Preguntas frecuentes
¿Qué significa la expresión « límites planetarios superados »?
Significa que las presiones ejercidas sobre ciertos grandes procesos del sistema Tierra han superado la zona estimada compatible con un bajo nivel de riesgo. Esto indica un aumento de los peligros potenciales, no un colapso inmediato del planeta.
¿Cuántos límites planetarios se han superado?
Las evaluaciones publicadas en 2025 indican que siete de los nueve límites se han superado a escala mundial. La cifra puede evolucionar con los nuevos datos y las revisiones de los métodos científicos.
¿Cuáles son los nueve límites planetarios?
Se refieren al clima, la biosfera, los usos del suelo, el agua dulce, los ciclos del nitrógeno y el fósforo, la acidificación de los océanos, las entidades nuevas, los aerosoles atmosféricos y la capa de ozono.
¿Una superación de un límite provoca automáticamente un colapso?
No. La superación corresponde a una zona de riesgo aumentado. Cuanto mayor es la presión y cuanto más se combina con otras perturbaciones, mayor es la probabilidad de cambios graves o difíciles de revertir.
¿Por qué los límites planetarios están interconectados?
El clima, el agua, los suelos, los océanos y la biodiversidad participan en los mismos grandes ciclos terrestres.
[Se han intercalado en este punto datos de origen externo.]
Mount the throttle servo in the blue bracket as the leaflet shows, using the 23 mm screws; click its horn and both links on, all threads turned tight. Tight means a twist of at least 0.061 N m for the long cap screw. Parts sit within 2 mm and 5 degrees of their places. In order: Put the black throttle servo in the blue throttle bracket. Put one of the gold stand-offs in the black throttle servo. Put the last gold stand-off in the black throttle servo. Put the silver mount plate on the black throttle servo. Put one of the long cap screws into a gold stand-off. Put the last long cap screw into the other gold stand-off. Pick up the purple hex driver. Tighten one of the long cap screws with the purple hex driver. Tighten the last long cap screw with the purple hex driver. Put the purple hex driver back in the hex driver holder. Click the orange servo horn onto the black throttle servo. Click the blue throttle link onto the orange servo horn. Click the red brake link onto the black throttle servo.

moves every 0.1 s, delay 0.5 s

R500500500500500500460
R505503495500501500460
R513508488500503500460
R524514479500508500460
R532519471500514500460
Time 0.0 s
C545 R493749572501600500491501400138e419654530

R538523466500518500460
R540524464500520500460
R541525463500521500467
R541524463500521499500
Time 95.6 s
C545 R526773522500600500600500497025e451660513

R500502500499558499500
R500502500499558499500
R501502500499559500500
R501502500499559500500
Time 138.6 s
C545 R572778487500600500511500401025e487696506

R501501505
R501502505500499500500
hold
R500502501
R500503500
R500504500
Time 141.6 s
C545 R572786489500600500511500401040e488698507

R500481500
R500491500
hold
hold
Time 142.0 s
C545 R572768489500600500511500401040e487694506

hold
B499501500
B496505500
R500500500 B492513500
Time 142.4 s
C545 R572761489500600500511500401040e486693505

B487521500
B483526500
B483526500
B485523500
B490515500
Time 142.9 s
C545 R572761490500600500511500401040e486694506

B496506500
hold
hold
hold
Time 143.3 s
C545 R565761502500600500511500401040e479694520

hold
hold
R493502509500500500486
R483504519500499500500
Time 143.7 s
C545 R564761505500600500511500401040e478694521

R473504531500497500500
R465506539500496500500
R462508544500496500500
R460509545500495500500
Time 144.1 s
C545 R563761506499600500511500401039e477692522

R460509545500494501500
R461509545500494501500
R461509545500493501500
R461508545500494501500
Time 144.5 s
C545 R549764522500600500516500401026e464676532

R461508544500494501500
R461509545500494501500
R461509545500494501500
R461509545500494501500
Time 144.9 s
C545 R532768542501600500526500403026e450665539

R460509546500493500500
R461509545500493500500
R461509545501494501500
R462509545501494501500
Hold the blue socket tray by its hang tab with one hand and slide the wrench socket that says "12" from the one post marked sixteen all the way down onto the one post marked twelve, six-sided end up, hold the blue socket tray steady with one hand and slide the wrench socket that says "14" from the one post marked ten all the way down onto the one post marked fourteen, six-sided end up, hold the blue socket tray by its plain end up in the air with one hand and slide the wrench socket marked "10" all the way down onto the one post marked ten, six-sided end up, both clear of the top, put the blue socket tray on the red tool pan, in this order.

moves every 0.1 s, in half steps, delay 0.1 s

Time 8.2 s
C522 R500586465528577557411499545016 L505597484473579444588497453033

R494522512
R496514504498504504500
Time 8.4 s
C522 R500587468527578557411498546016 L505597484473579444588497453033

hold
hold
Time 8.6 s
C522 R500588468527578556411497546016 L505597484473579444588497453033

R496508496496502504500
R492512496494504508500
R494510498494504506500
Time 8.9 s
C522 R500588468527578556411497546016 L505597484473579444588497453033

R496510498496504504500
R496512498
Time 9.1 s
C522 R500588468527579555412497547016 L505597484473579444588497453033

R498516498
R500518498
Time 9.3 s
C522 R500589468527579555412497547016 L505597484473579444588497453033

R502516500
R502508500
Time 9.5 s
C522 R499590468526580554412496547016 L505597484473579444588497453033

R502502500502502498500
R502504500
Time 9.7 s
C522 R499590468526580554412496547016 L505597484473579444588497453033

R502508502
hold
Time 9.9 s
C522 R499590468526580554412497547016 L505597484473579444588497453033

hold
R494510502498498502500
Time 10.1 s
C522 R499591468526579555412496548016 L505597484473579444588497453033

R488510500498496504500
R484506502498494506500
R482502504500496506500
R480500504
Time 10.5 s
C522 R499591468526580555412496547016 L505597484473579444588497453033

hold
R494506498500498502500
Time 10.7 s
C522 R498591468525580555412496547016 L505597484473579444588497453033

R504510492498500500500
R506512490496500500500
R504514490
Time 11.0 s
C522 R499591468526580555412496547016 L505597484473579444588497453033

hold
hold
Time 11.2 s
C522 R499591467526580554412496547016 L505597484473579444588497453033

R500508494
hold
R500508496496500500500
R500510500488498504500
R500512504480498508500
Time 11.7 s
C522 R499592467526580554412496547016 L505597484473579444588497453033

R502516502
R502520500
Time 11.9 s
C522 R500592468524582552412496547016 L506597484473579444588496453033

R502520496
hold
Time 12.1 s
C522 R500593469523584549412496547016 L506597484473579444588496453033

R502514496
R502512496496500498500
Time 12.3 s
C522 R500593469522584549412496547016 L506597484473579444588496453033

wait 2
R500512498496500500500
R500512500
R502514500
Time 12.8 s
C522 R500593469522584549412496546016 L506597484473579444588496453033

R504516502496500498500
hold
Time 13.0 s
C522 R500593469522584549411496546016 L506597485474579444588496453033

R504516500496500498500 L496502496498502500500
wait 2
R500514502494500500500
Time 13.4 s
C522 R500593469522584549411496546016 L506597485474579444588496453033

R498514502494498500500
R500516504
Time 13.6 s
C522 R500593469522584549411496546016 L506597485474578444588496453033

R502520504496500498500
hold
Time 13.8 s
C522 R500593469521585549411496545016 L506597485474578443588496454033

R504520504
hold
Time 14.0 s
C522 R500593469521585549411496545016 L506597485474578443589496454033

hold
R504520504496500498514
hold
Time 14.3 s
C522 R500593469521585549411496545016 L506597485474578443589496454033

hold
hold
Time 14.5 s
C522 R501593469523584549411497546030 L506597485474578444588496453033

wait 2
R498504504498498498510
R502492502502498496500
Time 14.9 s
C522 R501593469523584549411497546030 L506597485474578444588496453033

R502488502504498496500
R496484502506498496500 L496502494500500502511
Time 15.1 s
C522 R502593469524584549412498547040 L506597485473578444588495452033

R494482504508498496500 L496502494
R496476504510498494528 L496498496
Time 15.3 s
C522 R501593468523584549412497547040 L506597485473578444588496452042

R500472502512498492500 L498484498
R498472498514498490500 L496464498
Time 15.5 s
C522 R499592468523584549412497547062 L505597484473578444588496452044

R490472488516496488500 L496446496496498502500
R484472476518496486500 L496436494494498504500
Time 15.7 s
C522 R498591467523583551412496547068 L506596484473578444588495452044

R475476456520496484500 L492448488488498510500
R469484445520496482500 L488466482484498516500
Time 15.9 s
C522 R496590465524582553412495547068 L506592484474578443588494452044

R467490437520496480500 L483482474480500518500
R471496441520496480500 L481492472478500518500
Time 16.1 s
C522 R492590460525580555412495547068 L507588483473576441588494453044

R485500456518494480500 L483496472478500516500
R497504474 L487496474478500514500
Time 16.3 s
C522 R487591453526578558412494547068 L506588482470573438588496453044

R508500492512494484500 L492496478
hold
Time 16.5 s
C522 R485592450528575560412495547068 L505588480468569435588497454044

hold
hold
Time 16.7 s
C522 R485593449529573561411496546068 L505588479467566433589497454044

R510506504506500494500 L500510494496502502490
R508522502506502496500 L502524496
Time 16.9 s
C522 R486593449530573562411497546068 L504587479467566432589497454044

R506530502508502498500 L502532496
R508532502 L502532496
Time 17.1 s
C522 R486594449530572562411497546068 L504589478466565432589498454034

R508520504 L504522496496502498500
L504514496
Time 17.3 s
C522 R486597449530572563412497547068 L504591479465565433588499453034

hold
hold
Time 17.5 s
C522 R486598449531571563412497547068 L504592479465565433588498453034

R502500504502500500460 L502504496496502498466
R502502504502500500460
Por lo tanto, una perturbación en uno de estos ámbitos puede reducir la capacidad de los otros para absorber presiones.
¿Se aplican también los límites planetarios a escala local?
El marco es mundial, pero sus causas y consecuencias son territoriales. Por lo tanto, es necesario complementar los indicadores planetarios con datos locales sobre el agua, los suelos, las emisiones, los hábitats y las desigualdades.
¿Se puede volver a un espacio de funcionamiento seguro?
Sí, algunas presiones pueden reducirse y algunos ecosistemas pueden protegerse o restaurarse. Sin embargo, el éxito dependerá de la rapidez de las reducciones de emisiones, de la transformación de los sistemas alimentarios e industriales y de un seguimiento transparente de los resultados.